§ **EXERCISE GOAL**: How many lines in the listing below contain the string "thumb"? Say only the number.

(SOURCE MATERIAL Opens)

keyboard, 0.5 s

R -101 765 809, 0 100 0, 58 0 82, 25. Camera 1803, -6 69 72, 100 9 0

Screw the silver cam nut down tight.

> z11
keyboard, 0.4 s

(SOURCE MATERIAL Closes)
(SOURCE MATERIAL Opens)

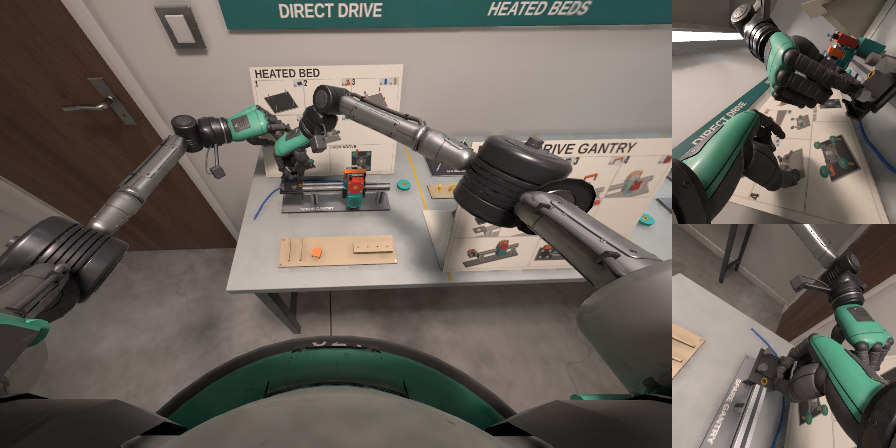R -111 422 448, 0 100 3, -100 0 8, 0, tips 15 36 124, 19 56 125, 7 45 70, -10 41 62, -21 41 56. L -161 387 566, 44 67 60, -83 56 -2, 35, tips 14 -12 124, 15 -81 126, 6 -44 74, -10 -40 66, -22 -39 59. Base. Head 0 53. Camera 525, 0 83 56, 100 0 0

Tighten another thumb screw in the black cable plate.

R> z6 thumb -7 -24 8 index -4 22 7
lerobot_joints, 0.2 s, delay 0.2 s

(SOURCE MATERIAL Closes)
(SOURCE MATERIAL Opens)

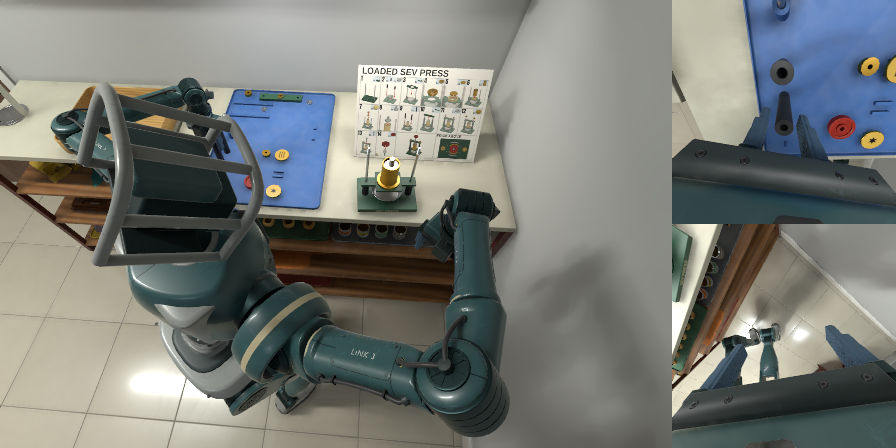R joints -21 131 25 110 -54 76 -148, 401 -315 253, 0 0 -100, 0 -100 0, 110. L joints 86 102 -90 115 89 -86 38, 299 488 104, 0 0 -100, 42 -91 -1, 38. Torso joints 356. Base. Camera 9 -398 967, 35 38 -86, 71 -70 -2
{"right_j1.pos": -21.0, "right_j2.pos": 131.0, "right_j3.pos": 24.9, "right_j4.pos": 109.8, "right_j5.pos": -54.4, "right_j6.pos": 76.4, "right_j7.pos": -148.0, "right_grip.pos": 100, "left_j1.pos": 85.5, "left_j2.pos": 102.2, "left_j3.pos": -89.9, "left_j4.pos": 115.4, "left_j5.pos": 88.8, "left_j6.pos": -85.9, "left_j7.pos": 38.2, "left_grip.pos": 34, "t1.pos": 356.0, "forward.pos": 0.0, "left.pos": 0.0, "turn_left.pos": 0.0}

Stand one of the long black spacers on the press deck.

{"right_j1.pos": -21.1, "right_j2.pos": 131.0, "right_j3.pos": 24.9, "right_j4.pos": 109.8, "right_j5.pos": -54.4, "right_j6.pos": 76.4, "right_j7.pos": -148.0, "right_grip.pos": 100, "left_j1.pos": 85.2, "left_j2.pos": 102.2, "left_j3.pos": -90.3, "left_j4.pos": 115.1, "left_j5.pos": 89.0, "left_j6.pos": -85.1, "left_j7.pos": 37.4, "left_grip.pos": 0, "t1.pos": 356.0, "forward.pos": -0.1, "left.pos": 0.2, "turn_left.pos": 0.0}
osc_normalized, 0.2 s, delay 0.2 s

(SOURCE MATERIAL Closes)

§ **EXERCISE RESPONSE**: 2